After you reach a certain age, colonoscopies are a repetitive fact of life. Like every five years, although now Medicare won’t pay for them unless they are ten years apart. Another instance where it pays to be younger.

Before you run for the hills screaming that there is no way you are going to read an article on “that” subject, I will not be writing about what goes on in the physical or medical sense. I will be dealing instead with the “social” aspects of what happens when you (or at least someone like you) are blissfully sleepy-bye.

Really?

Yes, really.

While you may be asleep, those exploring you are talking. Perhaps about you. Very specifically. Maybe more specifically than you would be comfortable with if you were awake.

As always, a case in point.

Mr.

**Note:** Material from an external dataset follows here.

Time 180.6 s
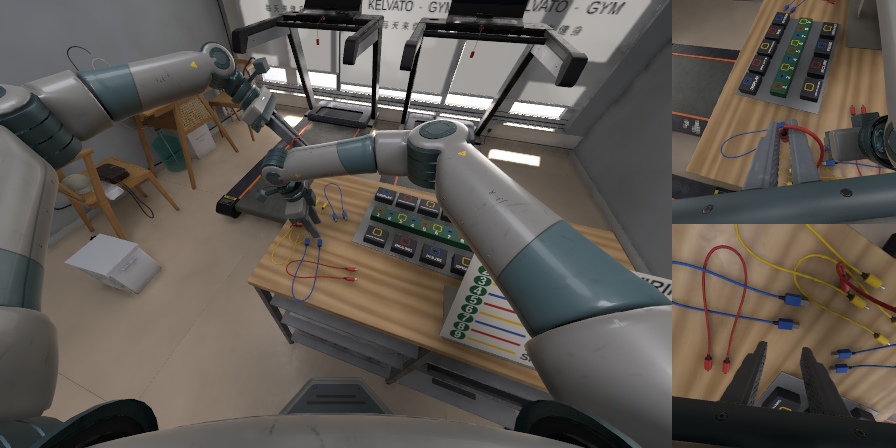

D. B., who is otherwise anonymous, presented (my one concession to medical terminology) himself for this procedure at a medical suite in Reston, Virginia. Because he knew that his doctor would be giving him post-procedure instructions, which he also believed he would not remember in the afterglow of anesthesia, he hit the record button on his smartphone. He put his phone in the pocket of his pants, which were placed in the basket under the bed on which he was rolled into the operating room.

That act made him a plaintiff and the anesthesiologist, one Tiffany Ingram, a defendant.

It seems that once Mr. B. went to the land of nod, he, or parts of him, became the subject of uncomplimentary conversation.

“After five minutes of talking to you in pre-op, I wanted to punch you in the face and man you up a little bit,” Ms. Ingram is recorded as saying to the comatose Mr. B. When an assistant saw that Mr. B had a rash, Ms. Ingram warned her not to touch it lest she get “syphilis on your arm.” Apparently reconsidering, she then said, “It’s probably tuberculosis in the penis, so you’ll be all right.”

At one point, they agreed to and did alter the medical records to falsely reflect that Mr. B. had hemorrhoids (thank you, spellcheck), although the motive for that was, at least to me, unclear.

Well, you get the drift, and so did Mr. B. when he played back the recording, hoping to get his doctor’s post-procedure instructions. So he did what every red-blooded man who had been insulted while unconscious would do: he sued for defamation.

And won.

Big time!

$500,000 worth of big time, including punitive damages.

I think it could be said that while he had a medical colonoscopy, the defendants got a financial one.